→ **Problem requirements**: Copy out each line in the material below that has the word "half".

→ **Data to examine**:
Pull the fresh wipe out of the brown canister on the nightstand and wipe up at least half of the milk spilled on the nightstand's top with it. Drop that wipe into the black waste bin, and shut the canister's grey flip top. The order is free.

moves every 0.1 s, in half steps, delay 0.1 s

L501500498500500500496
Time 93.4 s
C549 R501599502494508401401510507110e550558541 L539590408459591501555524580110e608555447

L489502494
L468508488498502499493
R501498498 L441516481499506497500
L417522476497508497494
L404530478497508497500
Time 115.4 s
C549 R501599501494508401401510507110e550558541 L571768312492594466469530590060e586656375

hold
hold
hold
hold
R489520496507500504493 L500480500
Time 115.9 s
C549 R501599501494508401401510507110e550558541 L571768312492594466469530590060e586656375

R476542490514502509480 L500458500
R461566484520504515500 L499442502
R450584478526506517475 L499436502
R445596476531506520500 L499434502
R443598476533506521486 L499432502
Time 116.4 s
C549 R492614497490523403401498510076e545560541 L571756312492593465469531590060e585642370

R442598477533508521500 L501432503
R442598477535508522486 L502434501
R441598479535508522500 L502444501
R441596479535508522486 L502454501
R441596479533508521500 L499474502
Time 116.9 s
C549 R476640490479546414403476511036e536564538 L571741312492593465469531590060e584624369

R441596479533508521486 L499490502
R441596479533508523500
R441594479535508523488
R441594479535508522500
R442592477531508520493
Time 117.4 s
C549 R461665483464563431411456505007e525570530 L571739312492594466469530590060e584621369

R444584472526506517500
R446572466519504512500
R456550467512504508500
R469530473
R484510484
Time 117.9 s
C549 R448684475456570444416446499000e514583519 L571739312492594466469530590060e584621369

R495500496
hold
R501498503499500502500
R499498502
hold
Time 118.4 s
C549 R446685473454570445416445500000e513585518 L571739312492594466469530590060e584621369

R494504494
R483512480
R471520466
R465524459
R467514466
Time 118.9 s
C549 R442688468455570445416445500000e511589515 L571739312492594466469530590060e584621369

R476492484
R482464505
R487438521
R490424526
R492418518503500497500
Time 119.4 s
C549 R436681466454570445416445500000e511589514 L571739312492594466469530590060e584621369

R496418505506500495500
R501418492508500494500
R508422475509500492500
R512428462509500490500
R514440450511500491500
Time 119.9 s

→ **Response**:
Pull the fresh wipe out of the brown canister on the nightstand and wipe up at least half of the milk spilled on the nightstand's top with it. Drop that wipe into the black waste bin, and shut the canister's grey flip top. The order is free.
moves every 0.1 s, in half steps, delay 0.1 s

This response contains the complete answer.